Ok, I realize that these topics don't seem to go together really, but they do. I'm in a moderately severe depression.  I don't know what to do about it. Should I go see someone? I've taken Lexapro for 8 years now. EIGHT YEARS! I really don't know what to do.  Mark wants another baby... the idea of that makes me feel like I am going to hyperventilate. I need to lose weight. I need to organize my life. I need... I need... I need so much that finding a starting point to help me make things better is so fucking difficult I find it impossible.  So when things are too hectic, when they seem to difficult, do nothing. That's my mantra.

Thursday, November 1, 2012

NaNoWriMo

NaNoWriMo is not another language. Well, not really. It's National Novel Writing Month. NOVEMBER! Of which today is the first.  The pressures of the "story" come at a cost to me if I have to deal with it every day. (Which is why I am a scientist, not an author.) So I have elected to do my own thing here and write a blog post every single day the whole month.  This will include my world famous annual Thanksgiving post. What? You've never heard it? Well read-up boys and girls. I have a lot to say and whole months worth of blog posts to say it. 

OK, so to start I want to give my faithful reader(s) an opportunity to pitch in and tell me something that they would enjoy my talking about. If you have a topic that you'd like to read my opinions on, leave me a comment in the, errr, comment section.  My only rule is that I don't talk about politics. I don't like politics. To be honest, I don't fully understand all that goes on and don't care to read, talk, nor write about it. So all those requests will be subsequently denied and the reader banned from commenting on my posts ever again. (That's a bluff, I can't ban you. But I really will ignore you.) 

So, go! 

Monday, October 8, 2012

Waging a War on My Lifestyle.


I am overweight... No surprises there, I'm sure. But wait (weight?), there's more: I have PCOS, type II diabetes, high blood pressure... I take pills for anxiety and depression. I have no energy and all this is compounded by my working 3rd shift.

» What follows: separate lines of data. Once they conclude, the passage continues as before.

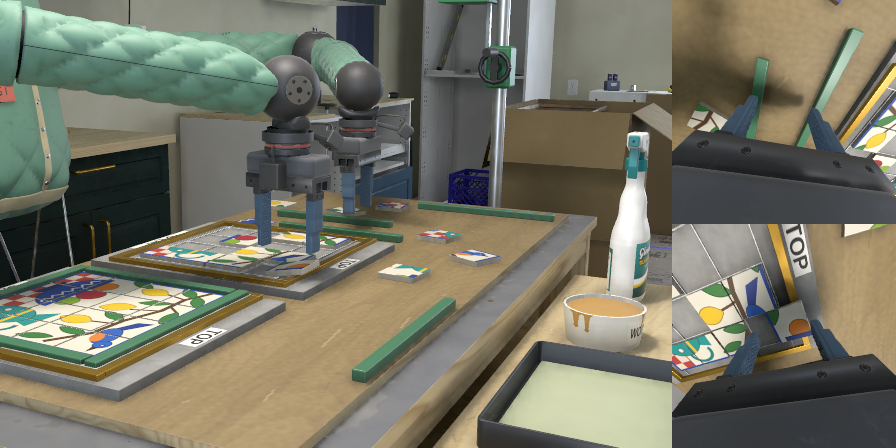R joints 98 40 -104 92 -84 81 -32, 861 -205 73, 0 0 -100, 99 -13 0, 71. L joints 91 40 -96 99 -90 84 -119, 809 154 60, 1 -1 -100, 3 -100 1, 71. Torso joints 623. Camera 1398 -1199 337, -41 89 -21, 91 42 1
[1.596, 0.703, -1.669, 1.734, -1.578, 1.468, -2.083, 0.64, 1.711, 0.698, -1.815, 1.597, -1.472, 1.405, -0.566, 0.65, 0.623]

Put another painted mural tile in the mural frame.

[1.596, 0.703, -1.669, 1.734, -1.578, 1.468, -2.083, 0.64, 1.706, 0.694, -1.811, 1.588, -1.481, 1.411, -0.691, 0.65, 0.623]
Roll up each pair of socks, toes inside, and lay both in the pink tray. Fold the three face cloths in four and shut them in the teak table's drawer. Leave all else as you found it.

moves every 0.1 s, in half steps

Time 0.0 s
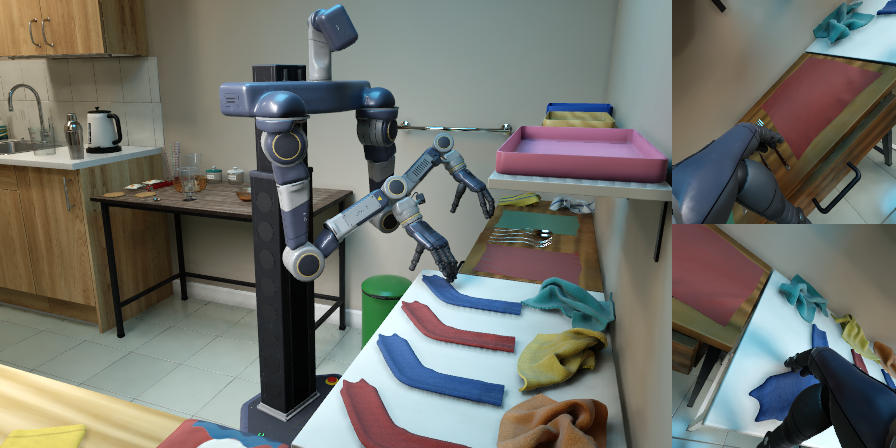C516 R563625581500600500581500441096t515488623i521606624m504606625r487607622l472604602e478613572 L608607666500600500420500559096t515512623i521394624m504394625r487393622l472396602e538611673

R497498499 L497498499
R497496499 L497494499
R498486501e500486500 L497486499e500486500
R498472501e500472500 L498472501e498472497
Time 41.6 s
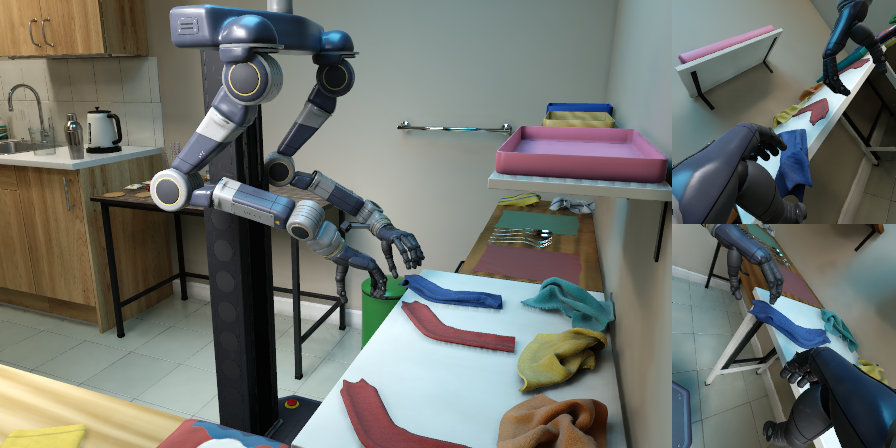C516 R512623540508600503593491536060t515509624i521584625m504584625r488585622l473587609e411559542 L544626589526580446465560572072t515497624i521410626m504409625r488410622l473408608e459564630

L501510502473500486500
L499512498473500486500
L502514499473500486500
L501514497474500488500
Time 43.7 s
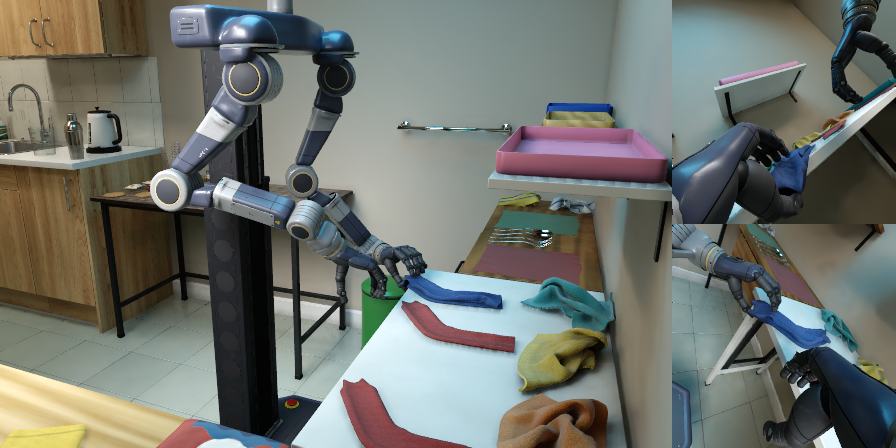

There's all that and I love fast food. Easy food. Greasy food. French fries, fried chicken sandwiches are my favorite. I have a gross addiction to sweet tea and (very sweet) iced coffee. And I have been having an obscene affair with chocolate chip cookies all my life.

But yesterday... :sigh: and : teary-eyes: My son informed me that I have a big belly. I really thought I had a few more years before he was going to point that out. I dont know if someone was saying something and he over-heard them or he just made an innocent observation. I just said, I sure do, you're right. And we kept moving. I wasn't upset with him... but for myself. And with myself. It's stupid to be this fat. I'm stupid for being this fat. Mark wants us to have another baby. I really do not think I can like this. I mean, I was this weight when I got pregnant with Quinn... so I can. But the end was hard and disappointing. (And happy too, cause Quinn, WOW! He's an awesome kid!)

I'm 38.5 years old. (The half is important cause 39 is just around the corner.) I feel like it's too late. Like I'm stupid for trying at this point. I am what I am and it is what it is.... That's my self-esteem talking though. LIke I'd rather make jokes about it than take care of it. Or once again try and fail. But the logical, intelligent side of me says "THERE IS NO TIME LIKE THE PRESENT!!" So I need to get my ass moving and figure out what works for me and just fucking do it already.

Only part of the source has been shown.